Immigration and professional groups have filed a lawsuit to block the Homeland Security Department's recent expansion of a program allowing foreign information technology students to work for a longer period in the United States.
On May 29, the Immigration Reform Law Institute and other plaintiffs asked the U.S. District Court in New Jersey to declare unlawful DHS' recent interim regulation expanding the Optional Training Period for foreign IT students from 12 months to 29 months. During the training period, foreign students with math and science degrees from U.S. schools are allowed to work in the United States.
The other plaintiffs are the Programmers Guild, American Engineering Association, Brightfuturejobs.com and several individuals.
Supporters for extending the Optional Training Period to 29 months say it provides benefits similar to those of expanding the number of H-1B visas available for foreign workers. During the training period, many of the foreign students apply for the H-1B visas.
The H-1B visa program is popular among federal contractors, who say it helps American competitiveness by allowing them to hire foreign computer programmers to fill job vacancies.
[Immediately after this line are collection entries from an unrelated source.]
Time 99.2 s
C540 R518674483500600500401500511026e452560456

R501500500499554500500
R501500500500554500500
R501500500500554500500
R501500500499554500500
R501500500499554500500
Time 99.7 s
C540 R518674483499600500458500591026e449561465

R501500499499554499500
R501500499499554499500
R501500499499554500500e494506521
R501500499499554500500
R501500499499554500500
However, H-1B visas are controversial among American workers because a surplus of foreign workers tends to reduce wages.
Under current law, the H-1B visa program allows 65,000 foreign skilled workers to work in the United States each year. In the past five years, thousands of applicants have been turned down for the H-1B visas because of excess demand.
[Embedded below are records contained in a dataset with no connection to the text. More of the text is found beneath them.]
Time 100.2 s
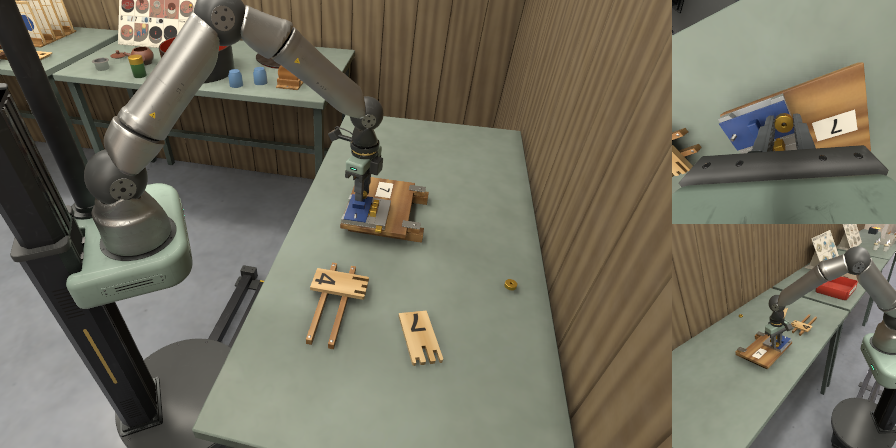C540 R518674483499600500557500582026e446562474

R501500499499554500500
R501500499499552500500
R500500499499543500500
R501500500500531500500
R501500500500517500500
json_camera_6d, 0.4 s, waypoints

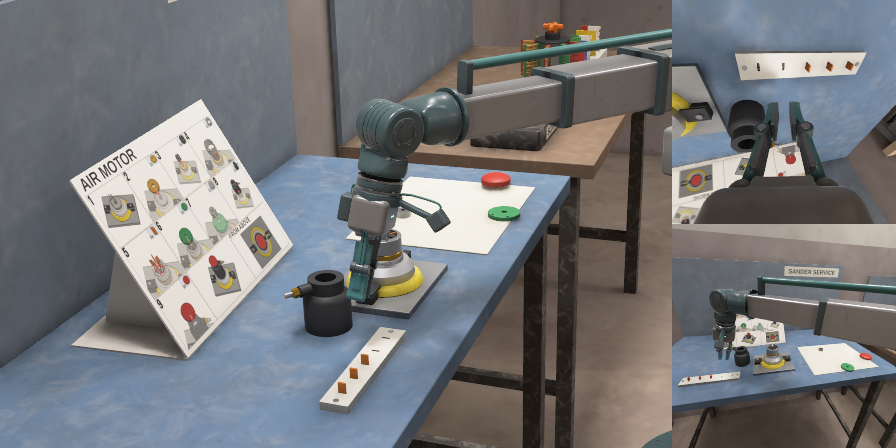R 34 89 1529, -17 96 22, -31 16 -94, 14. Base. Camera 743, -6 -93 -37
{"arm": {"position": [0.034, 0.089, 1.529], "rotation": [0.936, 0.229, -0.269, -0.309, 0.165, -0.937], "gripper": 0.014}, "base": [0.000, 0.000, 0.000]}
The institute said it opposes expansion of the training period for students because ? contrary to its original intent ? it is serving as a form of guest worker program. Furthermore, institute members say the students are competing directly for jobs with American workers.
"Immigration law is very clear that student visas are for students to come to the U.S. solely and temporarily for study. Instead, DHS invented its own guest worker program to circumvent the annual H-1B visa cap," Mike Hethmon, general counsel for the institute, said in a news release.
Furthermore, Secretary Michael Chertoff was wrong to implement the new interim regulation as an emergency measure because it did not allow for any public input into the decision, Hethmon said.
The DHS ruling is likely to result in training benefits for foreign workers and denial of jobs to American workers, said John Miano, an advocate for computer programmers, who is assisting the institute.
"These are not jobs that Americans won't do or cannot be trained to do. Rather, these are desirable computer programming and engineering jobs that are being denied to U.S. workers with the complicity of the federal government," Miano said in the release.